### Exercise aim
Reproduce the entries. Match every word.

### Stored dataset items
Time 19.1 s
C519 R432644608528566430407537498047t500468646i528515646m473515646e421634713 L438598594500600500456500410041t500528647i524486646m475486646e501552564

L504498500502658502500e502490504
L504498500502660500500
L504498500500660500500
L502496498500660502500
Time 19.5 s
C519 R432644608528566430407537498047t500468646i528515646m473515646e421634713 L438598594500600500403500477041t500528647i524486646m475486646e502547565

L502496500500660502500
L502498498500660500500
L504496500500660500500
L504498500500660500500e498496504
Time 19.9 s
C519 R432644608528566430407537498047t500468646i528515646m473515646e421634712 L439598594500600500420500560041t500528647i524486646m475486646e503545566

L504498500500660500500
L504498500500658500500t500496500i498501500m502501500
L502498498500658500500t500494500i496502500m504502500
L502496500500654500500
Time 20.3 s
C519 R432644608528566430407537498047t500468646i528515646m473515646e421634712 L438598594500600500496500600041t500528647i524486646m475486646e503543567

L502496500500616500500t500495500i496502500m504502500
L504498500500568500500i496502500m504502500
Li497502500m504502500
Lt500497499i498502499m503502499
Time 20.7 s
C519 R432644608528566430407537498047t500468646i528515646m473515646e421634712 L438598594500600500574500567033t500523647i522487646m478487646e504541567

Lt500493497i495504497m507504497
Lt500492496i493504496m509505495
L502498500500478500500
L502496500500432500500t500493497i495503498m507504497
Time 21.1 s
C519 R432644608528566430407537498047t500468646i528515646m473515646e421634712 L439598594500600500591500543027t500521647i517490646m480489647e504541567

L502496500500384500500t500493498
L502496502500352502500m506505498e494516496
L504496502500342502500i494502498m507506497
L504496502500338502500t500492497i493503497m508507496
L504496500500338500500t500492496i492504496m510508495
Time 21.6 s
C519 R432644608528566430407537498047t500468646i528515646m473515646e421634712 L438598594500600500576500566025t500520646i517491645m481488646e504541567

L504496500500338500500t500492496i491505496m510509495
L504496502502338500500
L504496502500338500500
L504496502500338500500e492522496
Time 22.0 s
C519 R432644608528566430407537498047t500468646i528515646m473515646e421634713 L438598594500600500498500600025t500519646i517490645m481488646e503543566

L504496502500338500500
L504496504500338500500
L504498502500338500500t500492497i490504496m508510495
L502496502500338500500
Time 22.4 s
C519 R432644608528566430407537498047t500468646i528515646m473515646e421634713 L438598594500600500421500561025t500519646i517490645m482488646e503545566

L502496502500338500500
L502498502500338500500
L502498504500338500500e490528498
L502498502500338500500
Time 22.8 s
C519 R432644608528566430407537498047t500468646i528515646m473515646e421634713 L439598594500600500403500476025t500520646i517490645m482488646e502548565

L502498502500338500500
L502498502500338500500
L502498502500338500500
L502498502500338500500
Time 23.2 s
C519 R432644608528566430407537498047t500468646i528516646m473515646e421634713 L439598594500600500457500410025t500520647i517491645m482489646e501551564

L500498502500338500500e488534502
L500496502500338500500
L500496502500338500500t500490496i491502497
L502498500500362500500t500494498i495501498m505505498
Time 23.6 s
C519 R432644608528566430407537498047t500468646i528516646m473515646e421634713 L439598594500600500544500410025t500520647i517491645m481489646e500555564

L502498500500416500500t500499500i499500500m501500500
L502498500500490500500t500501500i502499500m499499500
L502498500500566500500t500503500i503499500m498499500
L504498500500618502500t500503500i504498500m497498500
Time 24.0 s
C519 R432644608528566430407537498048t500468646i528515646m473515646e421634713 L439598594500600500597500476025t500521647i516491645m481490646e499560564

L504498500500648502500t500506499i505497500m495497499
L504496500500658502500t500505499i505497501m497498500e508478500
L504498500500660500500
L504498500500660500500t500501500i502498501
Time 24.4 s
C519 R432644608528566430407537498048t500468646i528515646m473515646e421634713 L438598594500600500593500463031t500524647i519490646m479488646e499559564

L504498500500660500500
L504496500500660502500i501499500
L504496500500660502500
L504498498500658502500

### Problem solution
Time 19.1 s
C519 R432644608528566430407537498047t500468646i528515646m473515646e421634713 L438598594500600500456500410041t500528647i524486646m475486646e501552564

L504498500502658502500e502490504
L504498500502660500500
L504498500500660500500
L502496498500660502500
Time 19.5 s
C519 R432644608528566430407537498047t500468646i528515646m473515646e421634713 L438598594500600500403500477041t500528647i524486646m475486646e502547565

L502496500500660502500
L502498498500660500500
L504496500500660500500
L504498500500660500500e498496504
Time 19.9 s
C519 R432644608528566430407537498047t500468646i528515646m473515646e421634712 L439598594500600500420500560041t500528647i524486646m475486646e503545566

L504498500500660500500
L504498500500658500500t500496500i498501500m502501500
L502498498500658500500t500494500i496502500m504502500
L502496500500654500500
Time 20.3 s
C519 R432644608528566430407537498047t500468646i528515646m473515646e421634712 L438598594500600500496500600041t500528647i524486646m475486646e503543567

L502496500500616500500t500495500i496502500m504502500
L504498500500568500500i496502500m504502500
Li497502500m504502500
Lt500497499i498502499m503502499
Time 20.7 s
C519 R432644608528566430407537498047t500468646i528515646m473515646e421634712 L438598594500600500574500567033t500523647i522487646m478487646e504541567

Lt500493497i495504497m507504497
Lt500492496i493504496m509505495
L502498500500478500500
L502496500500432500500t500493497i495503498m507504497
Time 21.1 s
C519 R432644608528566430407537498047t500468646i528515646m473515646e421634712 L439598594500600500591500543027t500521647i517490646m480489647e504541567

L502496500500384500500t500493498
L502496502500352502500m506505498e494516496
L504496502500342502500i494502498m507506497
L504496502500338502500t500492497i493503497m508507496
L504496500500338500500t500492496i492504496m510508495
Time 21.6 s
C519 R432644608528566430407537498047t500468646i528515646m473515646e421634712 L438598594500600500576500566025t500520646i517491645m481488646e504541567

L504496500500338500500t500492496i491505496m510509495
L504496502502338500500
L504496502500338500500
L504496502500338500500e492522496
Time 22.0 s
C519 R432644608528566430407537498047t500468646i528515646m473515646e421634713 L438598594500600500498500600025t500519646i517490645m481488646e503543566

L504496502500338500500
L504496504500338500500
L504498502500338500500t500492497i490504496m508510495
L502496502500338500500
Time 22.4 s
C519 R432644608528566430407537498047t500468646i528515646m473515646e421634713 L438598594500600500421500561025t500519646i517490645m482488646e503545566

L502496502500338500500
L502498502500338500500
L502498504500338500500e490528498
L502498502500338500500
Time 22.8 s
C519 R432644608528566430407537498047t500468646i528515646m473515646e421634713 L439598594500600500403500476025t500520646i517490645m482488646e502548565

L502498502500338500500
L502498502500338500500
L502498502500338500500
L502498502500338500500
Time 23.2 s
C519 R432644608528566430407537498047t500468646i528516646m473515646e421634713 L439598594500600500457500410025t500520647i517491645m482489646e501551564

L500498502500338500500e488534502
L500496502500338500500
L500496502500338500500t500490496i491502497
L502498500500362500500t500494498i495501498m505505498
Time 23.6 s
C519 R432644608528566430407537498047t500468646i528516646m473515646e421634713 L439598594500600500544500410025t500520647i517491645m481489646e500555564

L502498500500416500500t500499500i499500500m501500500
L502498500500490500500t500501500i502499500m499499500
L502498500500566500500t500503500i503499500m498499500
L504498500500618502500t500503500i504498500m497498500
Time 24.0 s
C519 R432644608528566430407537498048t500468646i528515646m473515646e421634713 L439598594500600500597500476025t500521647i516491645m481490646e499560564

L504498500500648502500t500506499i505497500m495497499
L504496500500658502500t500505499i505497501m497498500e508478500
L504498500500660500500
L504498500500660500500t500501500i502498501
Time 24.4 s
C519 R432644608528566430407537498048t500468646i528515646m473515646e421634713 L438598594500600500593500463031t500524647i519490646m479488646e499559564

L504498500500660500500
L504496500500660502500i501499500
L504496500500660502500
L504498498500658502500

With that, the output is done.